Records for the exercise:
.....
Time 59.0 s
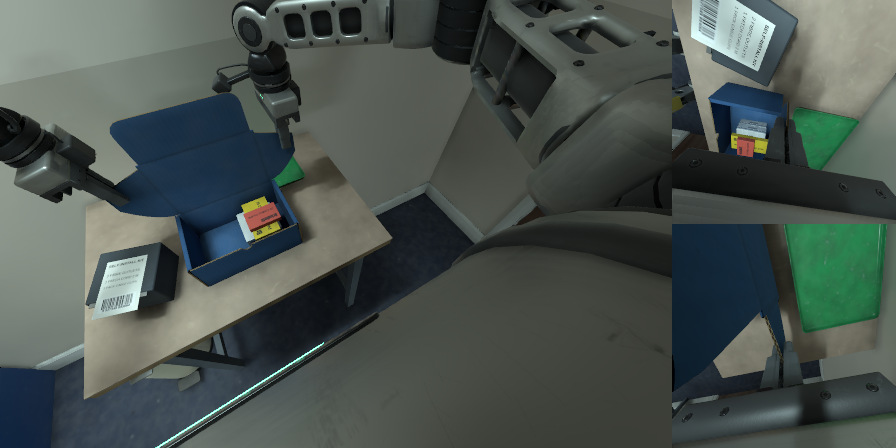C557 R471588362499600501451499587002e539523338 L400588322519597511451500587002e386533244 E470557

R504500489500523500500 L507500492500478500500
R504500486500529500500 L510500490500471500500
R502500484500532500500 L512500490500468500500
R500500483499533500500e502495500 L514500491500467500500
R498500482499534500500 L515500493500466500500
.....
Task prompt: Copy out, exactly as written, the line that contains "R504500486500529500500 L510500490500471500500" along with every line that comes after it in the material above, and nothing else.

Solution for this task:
R504500486500529500500 L510500490500471500500
R502500484500532500500 L512500490500468500500
R500500483499533500500e502495500 L514500491500467500500
R498500482499534500500 L515500493500466500500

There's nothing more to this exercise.